O Decreto nº 273/2025, assinado pelo prefeito Junior de Abreu Bento (PP), declarou situação de emergência nas áreas costeiras do município em razão da erosão marinha registrada entre os dias 30 de julho e 10 de agosto. De acordo com o texto, as ressacas afetaram as praias do Centro e da Barra, causando danos nas dunas, destruição de vegetação e impacto em residências e ranchos de pesca.
O mesmo decreto também foi utilizado para embasar a abertura da barra no dia 25 de agosto, ação executada pela Defesa Civil para facilitar o escoamento das águas da lagoa.

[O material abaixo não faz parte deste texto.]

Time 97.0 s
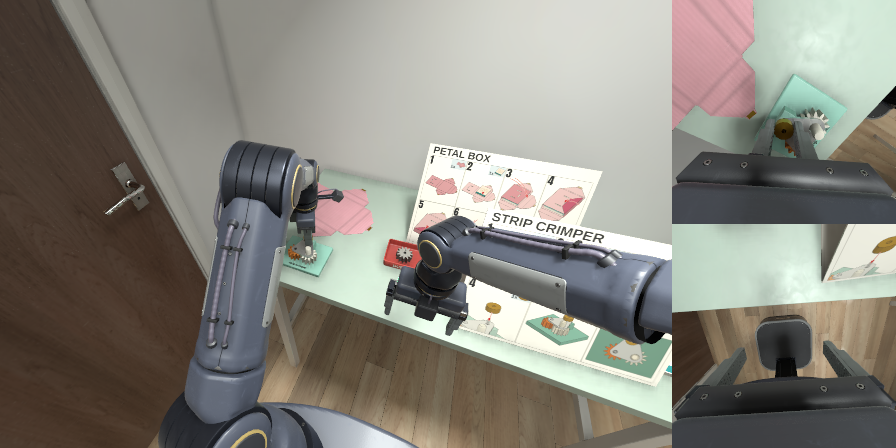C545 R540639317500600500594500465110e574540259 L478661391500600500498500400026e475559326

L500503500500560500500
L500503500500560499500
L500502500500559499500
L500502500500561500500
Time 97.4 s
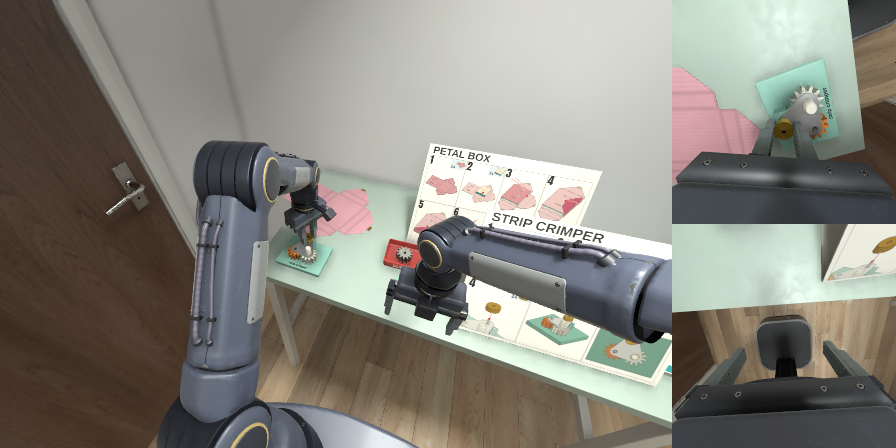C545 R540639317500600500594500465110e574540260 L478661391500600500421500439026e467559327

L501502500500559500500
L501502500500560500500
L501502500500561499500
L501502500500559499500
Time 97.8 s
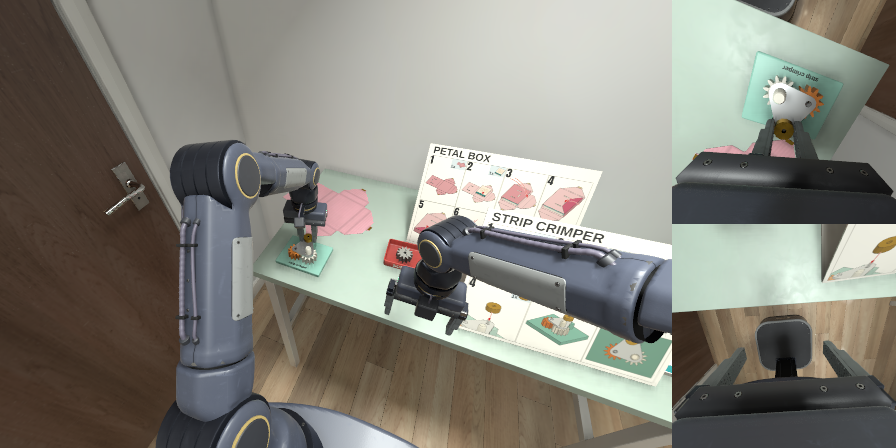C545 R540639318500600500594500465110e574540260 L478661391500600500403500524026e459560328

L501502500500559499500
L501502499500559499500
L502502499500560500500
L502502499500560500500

Esta não é a primeira vez que o método é aplicado no local. Durante ressacas anteriores, estruturas semelhantes já haviam sido instaladas na tentativa de conter o avanço das ondas. No entanto, parte dos sacos foi danificada e arrastada para o mar, aumentando a preocupação de moradores e ambientalistas quanto aos possíveis impactos ambientais e à eficácia da contenção.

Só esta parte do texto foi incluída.